Stop needlessly picking apart things that have nothing to do with the discussion. Maybe my words could have been chosen better but you asked why a sand vs rain metagame is bad and I told you why.

Unnecessary semantics, fair enough.

Poor balance and low variety are not "accepted negatives". We do what we can to try and rectify this which is what we're doing. By banning rain, hopefully non-rain and non-sand teams will be more viable and can be used without being completely dominated.

Maybe not accepted, but recognized. Either way, there isn't a whole lot you can do to attempt to balance the scale that won't result in a loss of quality somewhere else in the metagame competitively speaking. That was my point.
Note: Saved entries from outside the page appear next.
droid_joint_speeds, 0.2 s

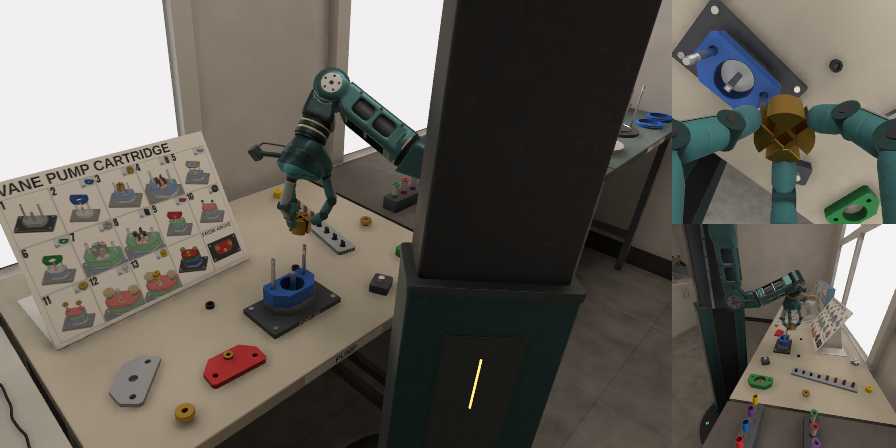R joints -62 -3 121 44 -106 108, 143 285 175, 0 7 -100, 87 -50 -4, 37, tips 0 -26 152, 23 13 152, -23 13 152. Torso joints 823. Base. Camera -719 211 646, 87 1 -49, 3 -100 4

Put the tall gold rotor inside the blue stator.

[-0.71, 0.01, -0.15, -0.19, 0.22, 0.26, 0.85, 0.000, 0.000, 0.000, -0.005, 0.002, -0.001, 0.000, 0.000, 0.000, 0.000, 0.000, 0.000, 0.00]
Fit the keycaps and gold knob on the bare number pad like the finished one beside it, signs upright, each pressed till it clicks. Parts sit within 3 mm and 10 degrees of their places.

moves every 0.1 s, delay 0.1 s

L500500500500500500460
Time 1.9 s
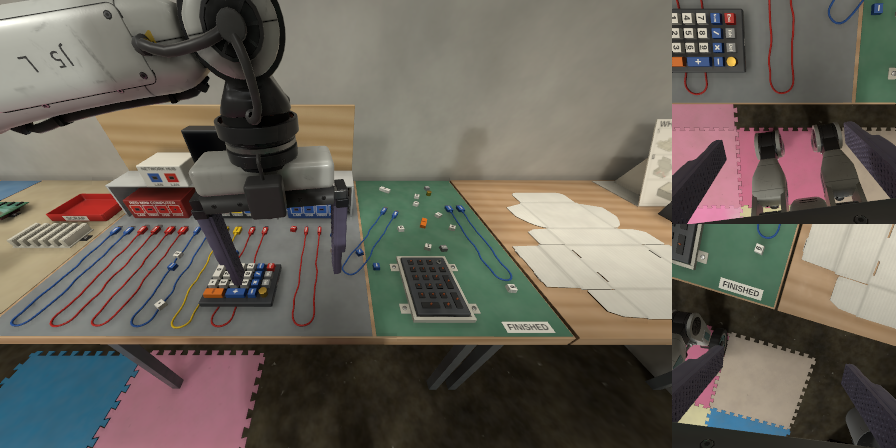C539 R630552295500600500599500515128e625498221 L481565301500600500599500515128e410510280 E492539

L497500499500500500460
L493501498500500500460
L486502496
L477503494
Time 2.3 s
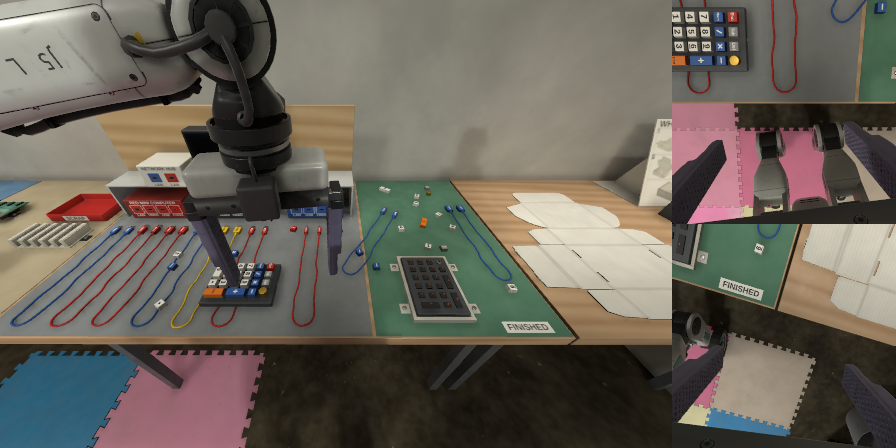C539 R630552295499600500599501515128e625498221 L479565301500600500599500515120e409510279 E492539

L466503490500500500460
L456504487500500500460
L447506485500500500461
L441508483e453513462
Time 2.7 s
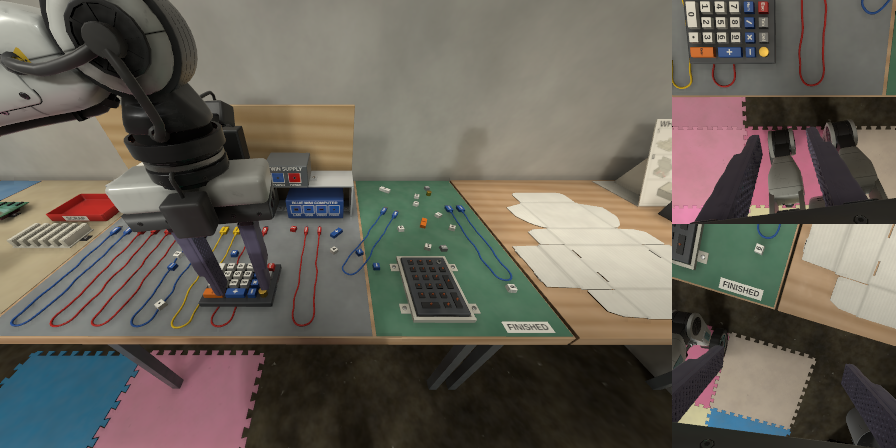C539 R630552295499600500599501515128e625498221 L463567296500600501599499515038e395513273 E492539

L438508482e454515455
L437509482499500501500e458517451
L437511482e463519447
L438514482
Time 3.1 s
Did I say these pokemon were gimmicky? Stop putting words in my mouth. I'm talking about actual gimmicks to stop rain that are being used on the suspect ladder even now. Stuff like cloud nine golduck/lickilicky, specific UU/NU counters like gastrodon and the things like the stuff in this post:
http://www.smogon.com/forums/showpost.php?p=3229438&postcount=515
for the sole purpose of countering rain. That's overcentralization.

I wasn't putting words in your mouth. I was citing these as viable choices to show that there are more than just the gimmicky strategies at your disposal to deal with rain, like you were suggesting.
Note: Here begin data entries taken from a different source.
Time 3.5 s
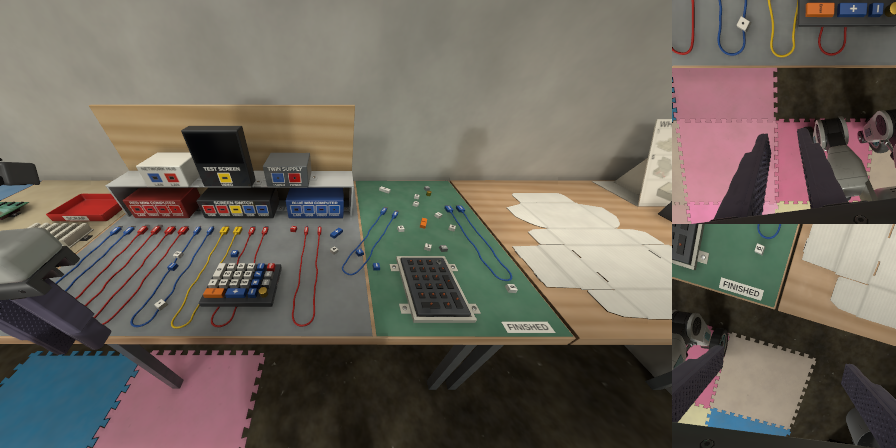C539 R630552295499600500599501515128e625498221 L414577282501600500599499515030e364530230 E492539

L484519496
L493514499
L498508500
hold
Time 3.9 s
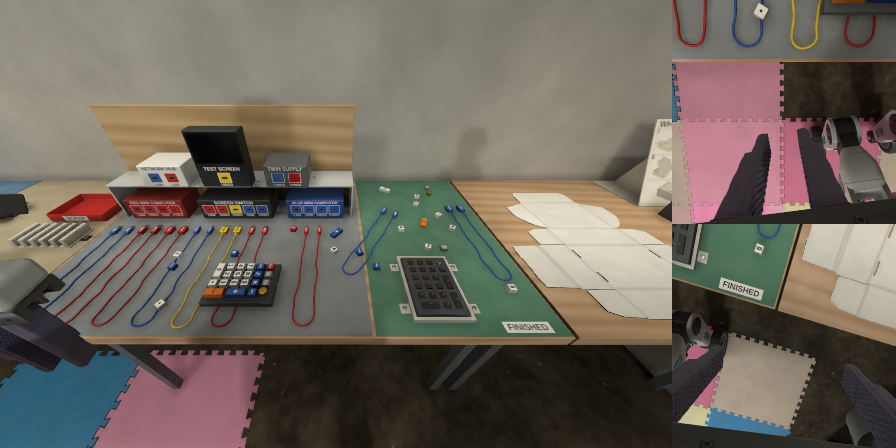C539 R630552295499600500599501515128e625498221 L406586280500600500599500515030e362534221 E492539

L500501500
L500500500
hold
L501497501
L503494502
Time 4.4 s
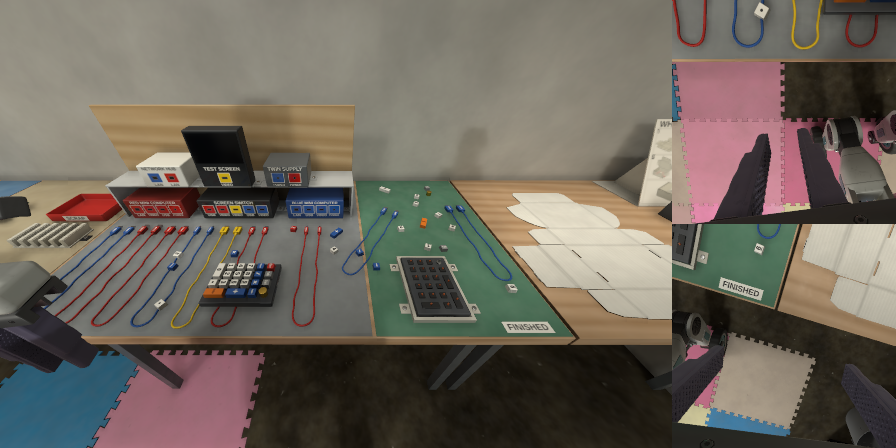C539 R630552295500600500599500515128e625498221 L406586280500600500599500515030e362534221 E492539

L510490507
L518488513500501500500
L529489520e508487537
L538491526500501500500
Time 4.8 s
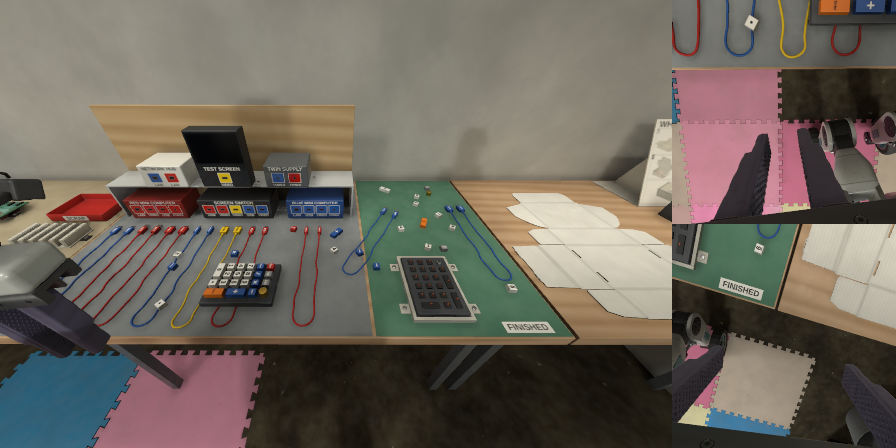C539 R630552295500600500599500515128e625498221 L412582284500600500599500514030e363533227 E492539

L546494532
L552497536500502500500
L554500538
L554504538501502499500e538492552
By the way, I don't care about overcentralization. Overcentralization is the inevitability of competitive play. Good tactics get abused, bad ones don't get used at all, it creates an imbalance.
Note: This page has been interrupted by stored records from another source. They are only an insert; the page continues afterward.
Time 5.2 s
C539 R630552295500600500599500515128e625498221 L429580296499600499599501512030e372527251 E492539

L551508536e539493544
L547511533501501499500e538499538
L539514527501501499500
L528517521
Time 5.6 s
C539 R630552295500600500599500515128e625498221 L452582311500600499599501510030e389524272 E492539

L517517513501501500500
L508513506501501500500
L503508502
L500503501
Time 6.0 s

The pokemon you listed are counters to some common rain sweepers but you need 2 maybe 3 of them if you actually want to stop rain. Again that's overcentralization. Am I forced to pick 3 out of a handful of OU rain counters every time I make a team?

I'm going to ignore your "that's overcentralization" notion again and just say that you don't need 2-3 of the Pokemon I mentioned as dedicated slots on every team to do well consistently. If that were the case then every team I've fought with my rain team that didn't meet that criteria would have lost. Speaking from personal experience anyway, I'd say I didn't have anywhere near that consistency.

What you do in battles means nothing. You provide a specific situation favorable to your argument where you've sacrificed your weather inducer only to find that your opponent is carrying a weather move. That happens 5% of the time. What about the other 95% of the time where you haven't sacrificed your pokemon and your opponent wastes a turn changing the weather only to have the weather instantly changed back. This kind of tactic wasn't used last gen when perma sand was the only weather. Weather moves are a new gimmick designed specifically to counter rain. That is overcentralization.

Why would you use Hail, Sunny Day, Rain Dance at all if the other weather inducer is still alive? That doesn't make any sense.

Anyway, I wasn't trying to provoke a specific battle instance that was favorable to my argument. I was promoting the use of these moves as viable, effective strategies to combat rain or other weathers in the event you don't use a starter yourself. You read too much in to that.

And again, I'm ignoring your notion on overcentralization because it's a little overdogmatic and ridiculous.

It's not about banning what's better. We ban what we think is overpowered or overcentralizing. Sand is clearly better than sun, doesn't mean we ban sand. Staraptor is obviously better than pidgeot, doesn't mean we ban staraptor so pidgeot can see some play.

Actually that's exactly what you're doing.

This meta is perfectly playable with rain, even if it happens to be the best team strategy. I've been playing it fine, so have others, and as noted by other posters (since I'm not by any means at the top of the ladder) higher ranking players have stated that rain is less prevalent the higher you climb. So why exactly do you need to ban Drizzle or any other aspect of rain if these are the circumstances?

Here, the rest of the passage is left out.